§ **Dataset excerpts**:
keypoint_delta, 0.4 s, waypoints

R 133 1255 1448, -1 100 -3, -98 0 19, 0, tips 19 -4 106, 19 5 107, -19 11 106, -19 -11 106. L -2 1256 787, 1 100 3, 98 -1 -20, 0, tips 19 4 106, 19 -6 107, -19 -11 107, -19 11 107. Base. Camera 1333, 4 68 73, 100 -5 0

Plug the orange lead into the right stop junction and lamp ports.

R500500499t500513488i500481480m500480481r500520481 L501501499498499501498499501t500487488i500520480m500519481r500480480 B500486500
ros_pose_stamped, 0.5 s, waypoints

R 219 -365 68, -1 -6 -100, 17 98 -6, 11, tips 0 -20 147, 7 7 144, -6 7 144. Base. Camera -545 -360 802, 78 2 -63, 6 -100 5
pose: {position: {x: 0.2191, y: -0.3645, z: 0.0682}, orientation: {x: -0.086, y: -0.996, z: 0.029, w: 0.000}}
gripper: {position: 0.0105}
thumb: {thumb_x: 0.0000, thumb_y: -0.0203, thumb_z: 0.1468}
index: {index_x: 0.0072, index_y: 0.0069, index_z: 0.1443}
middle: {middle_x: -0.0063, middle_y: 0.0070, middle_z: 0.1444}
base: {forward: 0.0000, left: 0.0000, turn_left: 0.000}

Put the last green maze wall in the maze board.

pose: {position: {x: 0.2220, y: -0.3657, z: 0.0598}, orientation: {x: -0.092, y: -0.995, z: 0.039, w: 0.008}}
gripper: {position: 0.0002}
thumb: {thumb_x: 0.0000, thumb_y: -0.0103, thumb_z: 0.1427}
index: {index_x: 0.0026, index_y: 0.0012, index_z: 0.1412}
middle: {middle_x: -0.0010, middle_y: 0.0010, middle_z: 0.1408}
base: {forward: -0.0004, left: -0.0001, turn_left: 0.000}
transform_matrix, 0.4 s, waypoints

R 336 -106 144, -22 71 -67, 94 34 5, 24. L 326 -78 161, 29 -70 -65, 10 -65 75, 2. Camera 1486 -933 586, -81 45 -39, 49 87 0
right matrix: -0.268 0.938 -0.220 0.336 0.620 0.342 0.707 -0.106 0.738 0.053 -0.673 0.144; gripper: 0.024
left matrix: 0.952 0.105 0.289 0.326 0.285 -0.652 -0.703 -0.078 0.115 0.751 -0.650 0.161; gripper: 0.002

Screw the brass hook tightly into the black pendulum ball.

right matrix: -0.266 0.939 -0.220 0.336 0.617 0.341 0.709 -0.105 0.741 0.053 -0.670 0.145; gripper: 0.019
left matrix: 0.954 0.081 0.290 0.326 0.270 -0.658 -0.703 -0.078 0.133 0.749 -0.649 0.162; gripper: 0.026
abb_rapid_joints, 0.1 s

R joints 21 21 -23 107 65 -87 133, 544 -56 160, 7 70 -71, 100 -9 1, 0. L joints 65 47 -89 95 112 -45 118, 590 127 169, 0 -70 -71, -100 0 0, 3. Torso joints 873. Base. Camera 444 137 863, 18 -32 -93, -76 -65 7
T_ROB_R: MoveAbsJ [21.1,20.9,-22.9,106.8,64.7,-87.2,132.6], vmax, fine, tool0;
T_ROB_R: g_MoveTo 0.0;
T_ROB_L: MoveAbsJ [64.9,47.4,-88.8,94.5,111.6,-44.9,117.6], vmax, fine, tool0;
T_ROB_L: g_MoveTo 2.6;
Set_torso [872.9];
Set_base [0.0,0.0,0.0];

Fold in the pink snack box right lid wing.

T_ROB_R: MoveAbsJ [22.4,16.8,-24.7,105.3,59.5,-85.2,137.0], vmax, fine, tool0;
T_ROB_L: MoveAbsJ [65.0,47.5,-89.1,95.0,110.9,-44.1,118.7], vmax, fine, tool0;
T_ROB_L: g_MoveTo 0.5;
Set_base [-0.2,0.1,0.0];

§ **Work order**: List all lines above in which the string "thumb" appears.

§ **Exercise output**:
thumb: {thumb_x: 0.0000, thumb_y: -0.0203, thumb_z: 0.1468}
thumb: {thumb_x: 0.0000, thumb_y: -0.0103, thumb_z: 0.1427}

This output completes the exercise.